YANG Rui-Li, WANG Ying-Chun^*(), CHANG Yan-Xu

College of Life Sciences, Inner Mongolia University, Huhhot 010021, China

Received:2006-08-29 Accepted:2006-12-20 Online:2008-08-29 Published:2008-03-30
Contact: WANG Ying-Chun

摘要/Abstract

摘要：

研究荒漠旱生小灌木长叶红沙(Reaumuria trigyna)劈裂生长过程的形态发生及其内源激素含量的变化。结果表明:1)劈裂发生部位形成层活动不均匀,次生木质部的导管口径缩小, 数量减少,木纤维含量增多,由此向内形成缢缩,之后缢缩部位前端的细胞不断解体,使得缢缩不断加深, 相邻的两个缢缩部位通常要延伸到劈裂发生部位的中心位置连接在一起,整个维管束裂成多个单独的维管束,并相互分离。
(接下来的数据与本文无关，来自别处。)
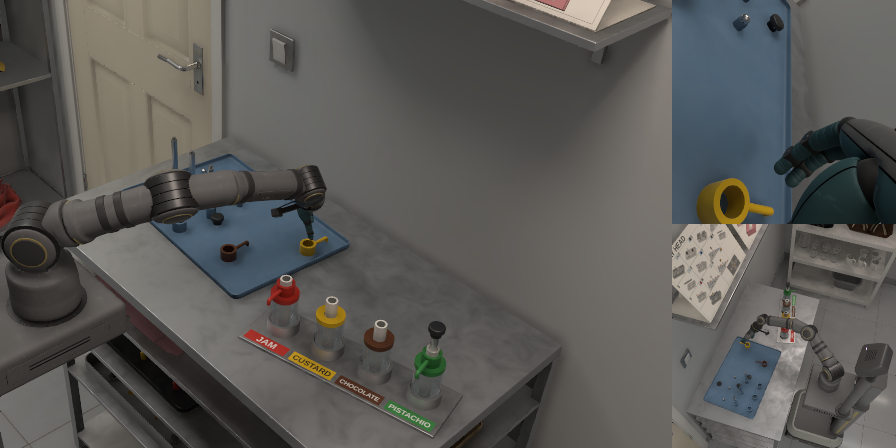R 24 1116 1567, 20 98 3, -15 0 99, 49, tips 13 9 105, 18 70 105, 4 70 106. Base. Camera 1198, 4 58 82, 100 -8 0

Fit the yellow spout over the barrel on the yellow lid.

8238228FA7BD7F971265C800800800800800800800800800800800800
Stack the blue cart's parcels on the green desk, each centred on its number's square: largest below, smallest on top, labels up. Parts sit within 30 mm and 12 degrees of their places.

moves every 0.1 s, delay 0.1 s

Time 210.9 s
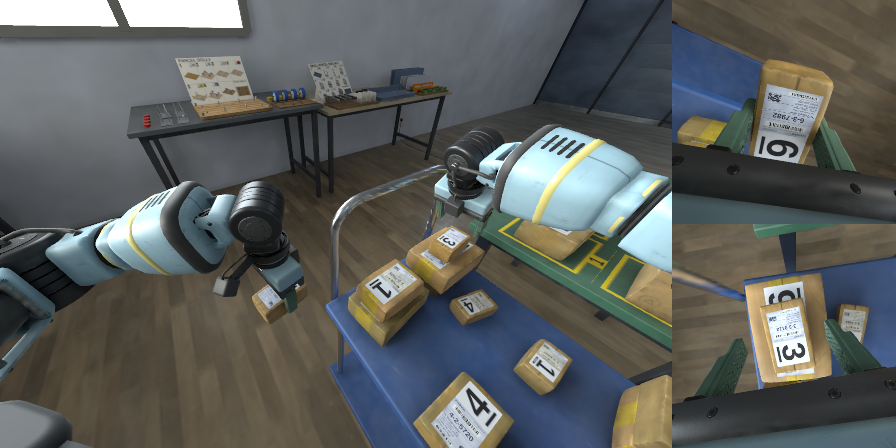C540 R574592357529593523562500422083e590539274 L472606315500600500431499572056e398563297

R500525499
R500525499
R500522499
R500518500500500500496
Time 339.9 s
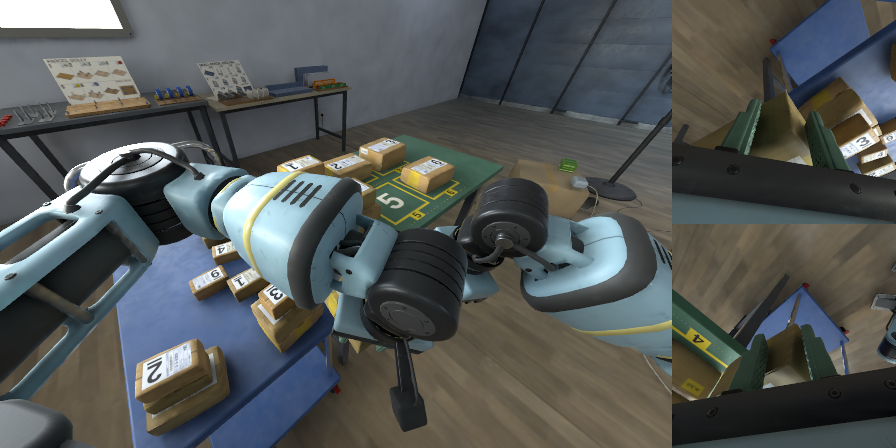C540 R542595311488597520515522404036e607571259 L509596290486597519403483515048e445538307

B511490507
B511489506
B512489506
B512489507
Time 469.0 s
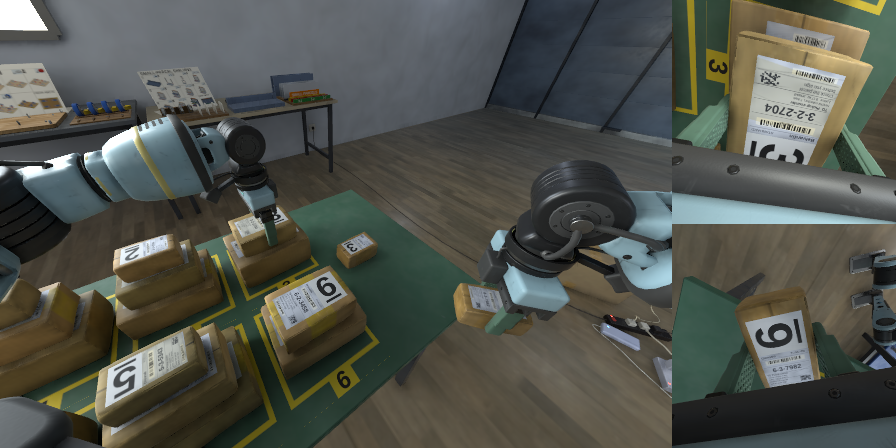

劈裂发生部位木质部中有异常的类似形成层的结构,木质部被几层扁平的细胞环分割成数轮,推测其与劈裂生长的发生密切相关。2)内源激素在长叶红沙不同部位含量不同,尤其在刚刚开始劈裂的过渡植株的劈裂发生部位IAA和ZR的积累量比根部大,可能共同调节这个部位细胞的生长和分裂,促进劈裂生长的发生。

关键词: 劈裂生长, 形态发生, 内源激素, 长叶红沙

Abstract:

Aims Many xerophilous plants in the West Erdos region of Inner Mongolia share the same vegetative reproduction, fissurate growth, which is an important adaptation to drought environments. There are few correlated studies of fissurate growth.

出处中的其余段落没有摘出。